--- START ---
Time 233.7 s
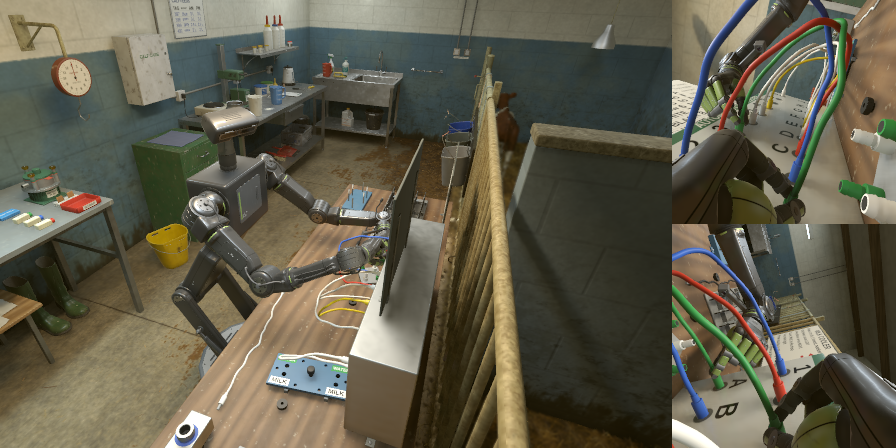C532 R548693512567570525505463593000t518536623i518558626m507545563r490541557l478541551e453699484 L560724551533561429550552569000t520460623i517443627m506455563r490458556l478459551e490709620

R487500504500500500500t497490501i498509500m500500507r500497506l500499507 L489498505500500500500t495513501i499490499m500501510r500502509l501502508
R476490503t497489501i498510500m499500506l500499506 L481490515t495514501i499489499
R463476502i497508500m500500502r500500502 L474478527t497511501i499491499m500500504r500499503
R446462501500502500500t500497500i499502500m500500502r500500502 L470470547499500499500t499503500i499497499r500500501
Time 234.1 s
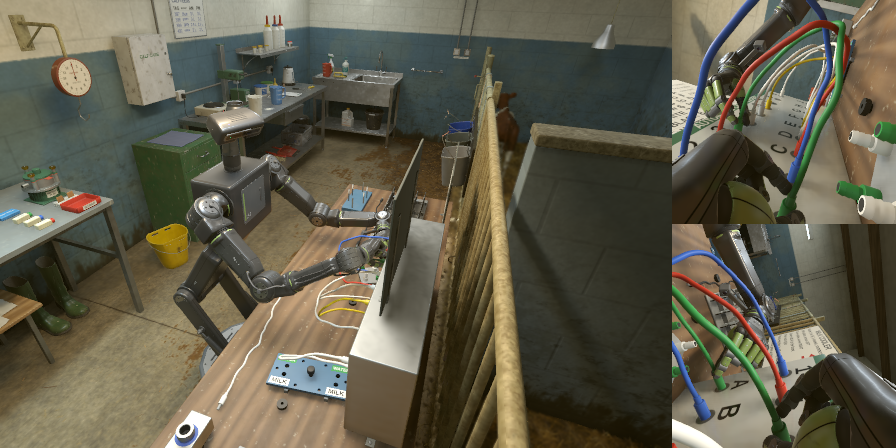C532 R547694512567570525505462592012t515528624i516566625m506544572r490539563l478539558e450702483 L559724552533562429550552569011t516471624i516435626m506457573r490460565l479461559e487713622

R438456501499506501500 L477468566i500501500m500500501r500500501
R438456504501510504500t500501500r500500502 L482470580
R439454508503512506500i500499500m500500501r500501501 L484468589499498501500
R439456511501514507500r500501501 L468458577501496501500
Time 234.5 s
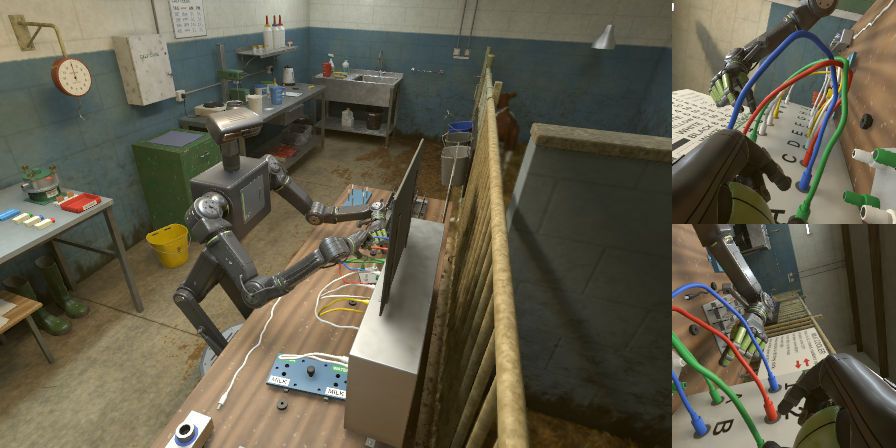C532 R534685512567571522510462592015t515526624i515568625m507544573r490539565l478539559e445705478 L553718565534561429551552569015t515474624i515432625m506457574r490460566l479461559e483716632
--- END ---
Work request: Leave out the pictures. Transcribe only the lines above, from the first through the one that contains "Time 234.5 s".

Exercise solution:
Time 233.7 s
C532 R548693512567570525505463593000t518536623i518558626m507545563r490541557l478541551e453699484 L560724551533561429550552569000t520460623i517443627m506455563r490458556l478459551e490709620

R487500504500500500500t497490501i498509500m500500507r500497506l500499507 L489498505500500500500t495513501i499490499m500501510r500502509l501502508
R476490503t497489501i498510500m499500506l500499506 L481490515t495514501i499489499
R463476502i497508500m500500502r500500502 L474478527t497511501i499491499m500500504r500499503
R446462501500502500500t500497500i499502500m500500502r500500502 L470470547499500499500t499503500i499497499r500500501
Time 234.1 s
C532 R547694512567570525505462592012t515528624i516566625m506544572r490539563l478539558e450702483 L559724552533562429550552569011t516471624i516435626m506457573r490460565l479461559e487713622

R438456501499506501500 L477468566i500501500m500500501r500500501
R438456504501510504500t500501500r500500502 L482470580
R439454508503512506500i500499500m500500501r500501501 L484468589499498501500
R439456511501514507500r500501501 L468458577501496501500
Time 234.5 s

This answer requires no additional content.